If, after weighing the advantages and disadvantages of incorporation, a chapter decides to incorporate, they would submit the necessary paperwork required by their state or contact a lawyer to file the documents on their behalf.  A Certificate of Incorporation issued by the state is official recognition of a formal organization. (Please send a copy of the certificate to the HLAA State and Chapter Coordinator.) Cost may also be a consideration in incorporation. Attorney and filing fees vary from state to state. The cost is lower, of course, if the organization does not use attorneys’ services.

Governing Documents

Each state organization and chapter needs organizational and operational documents as a foundation. Standing rules or bylaws provide details that explain the chapter’s mission (which is identical to the HLAA mission) and are useful in preventing and solving governance disputes. Standing rules and bylaws may be interchangeable depending on the laws of the state.

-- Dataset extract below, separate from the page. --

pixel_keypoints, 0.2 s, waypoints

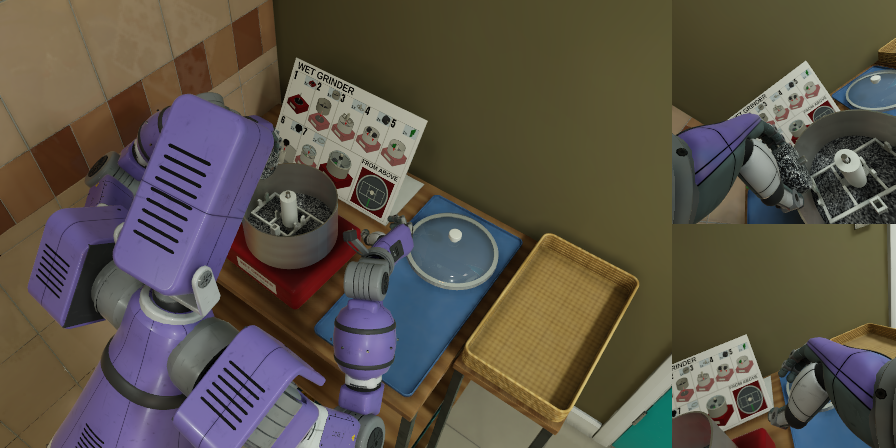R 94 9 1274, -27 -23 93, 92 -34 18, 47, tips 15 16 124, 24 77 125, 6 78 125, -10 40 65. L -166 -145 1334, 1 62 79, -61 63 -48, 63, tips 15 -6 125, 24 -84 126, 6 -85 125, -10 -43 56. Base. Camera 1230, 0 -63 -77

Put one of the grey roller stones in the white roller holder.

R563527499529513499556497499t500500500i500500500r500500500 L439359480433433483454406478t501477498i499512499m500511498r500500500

HLAA State Associations or Chapters that are incorporated must have bylaws on file with the appropriate state government agencies or offices.

Governance Models

There are two, basic models of governance: operating by planning or steering committee, and or by a formal board of trustees. The formal board is the best known and most structured governance type. By contrast, the planning or steering committee model requires members to elect only a leader, treasurer and secretary. (HLAA recommends that each person serve a minimum of a year in the role.) Participants may join and rotate off the committee at will. The job of the leader is to help motivate and track the activities of committee chairs and/or participant leaders. The leader is also the main liaison between the organization and HLAA National.

State associations are incorporated and are required to operate with a formal Board of Trustees. Some chapters are incorporated and therefore also operate with a formal Board. State offices may have a leadership team or operate solely by the director. Most chapters are run by a formal Board or by steering committee.

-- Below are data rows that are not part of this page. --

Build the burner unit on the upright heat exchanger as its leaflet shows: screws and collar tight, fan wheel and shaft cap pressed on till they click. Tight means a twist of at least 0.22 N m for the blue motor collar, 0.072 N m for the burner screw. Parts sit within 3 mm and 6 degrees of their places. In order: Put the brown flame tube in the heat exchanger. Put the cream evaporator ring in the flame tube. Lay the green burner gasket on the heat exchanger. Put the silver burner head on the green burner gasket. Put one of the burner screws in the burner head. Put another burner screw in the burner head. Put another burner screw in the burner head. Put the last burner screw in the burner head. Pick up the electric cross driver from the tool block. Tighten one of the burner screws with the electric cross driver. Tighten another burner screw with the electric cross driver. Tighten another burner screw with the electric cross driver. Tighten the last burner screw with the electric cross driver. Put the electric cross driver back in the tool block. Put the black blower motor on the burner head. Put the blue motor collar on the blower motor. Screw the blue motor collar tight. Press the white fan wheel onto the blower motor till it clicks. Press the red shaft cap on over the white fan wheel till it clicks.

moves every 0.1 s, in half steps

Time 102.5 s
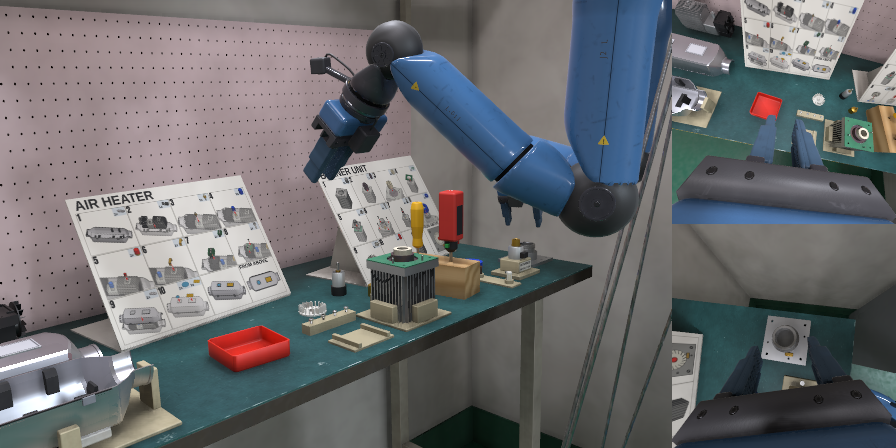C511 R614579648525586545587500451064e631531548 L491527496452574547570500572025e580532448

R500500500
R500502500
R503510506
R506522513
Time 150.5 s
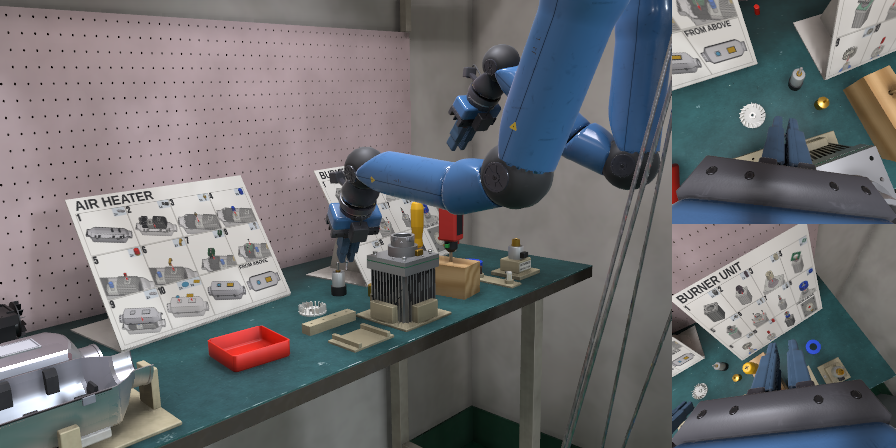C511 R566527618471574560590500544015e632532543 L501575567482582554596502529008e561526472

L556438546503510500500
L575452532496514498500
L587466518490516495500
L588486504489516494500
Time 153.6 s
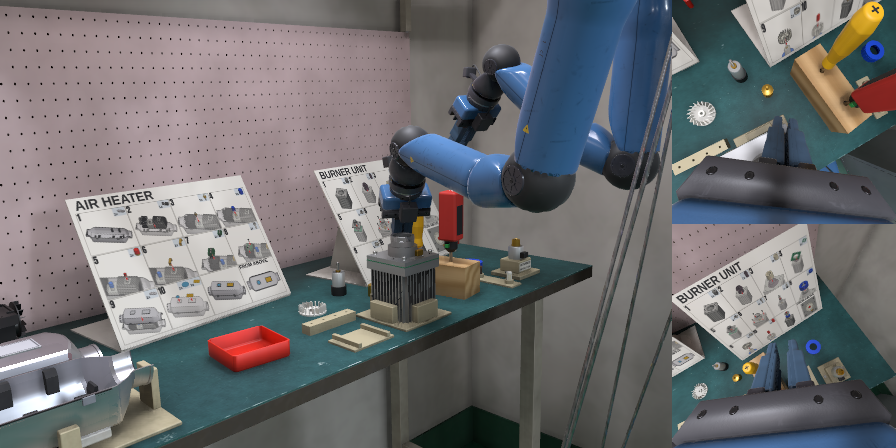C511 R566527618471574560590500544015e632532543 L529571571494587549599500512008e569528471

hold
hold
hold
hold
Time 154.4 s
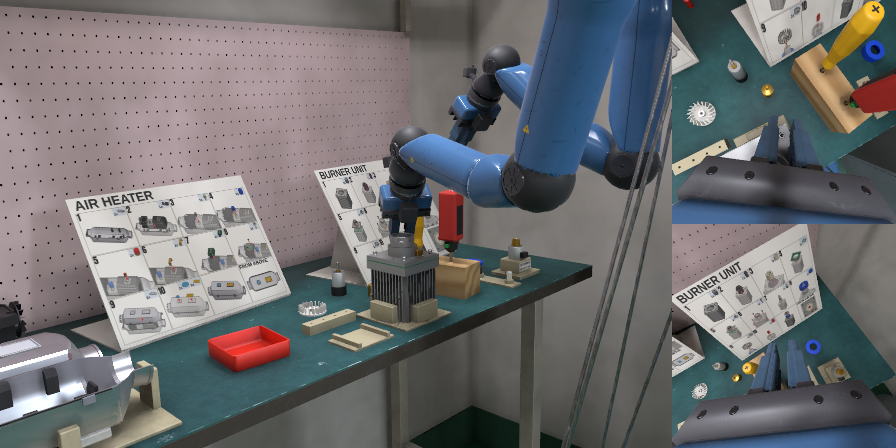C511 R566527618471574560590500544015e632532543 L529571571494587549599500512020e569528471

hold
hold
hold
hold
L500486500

For a list of key leaders’ job responsibilities, please see a list of Board Position Descriptions.

Having committees or self-appointed liaisons in various capacities can be helpful to make the organization run smoothly. Having many people involved in the chapter’s operation can help them feel that they have ownership of the organization. Below is a list of potential committees.

  • Advocacy
  • Assistive Devices
  • Awards
  • Looping
  • Membership
  • Program and Education
  • Public Awareness/Outreach
  • Scholarship
  • Social
  • Walk4Hearing (an annual commitment)

Steering (Planning) Committee/Board Meetings
Consider making steering committee/board meetings as short as possible (no more than 90 minutes if the group meets monthly), action-oriented (each item on the agenda has an outcome) and hold them in a relaxing place (where everyone also can hear). One option is to hold such meetings immediately after member meetings. Every chapter participant is welcome to come to these meetings.

We recommend that a secretary take notes and send to each person that attends a summary of the meeting and a list of tasks to be done that includes the name of the person responsible for completing the task and the date by which they project it will get done.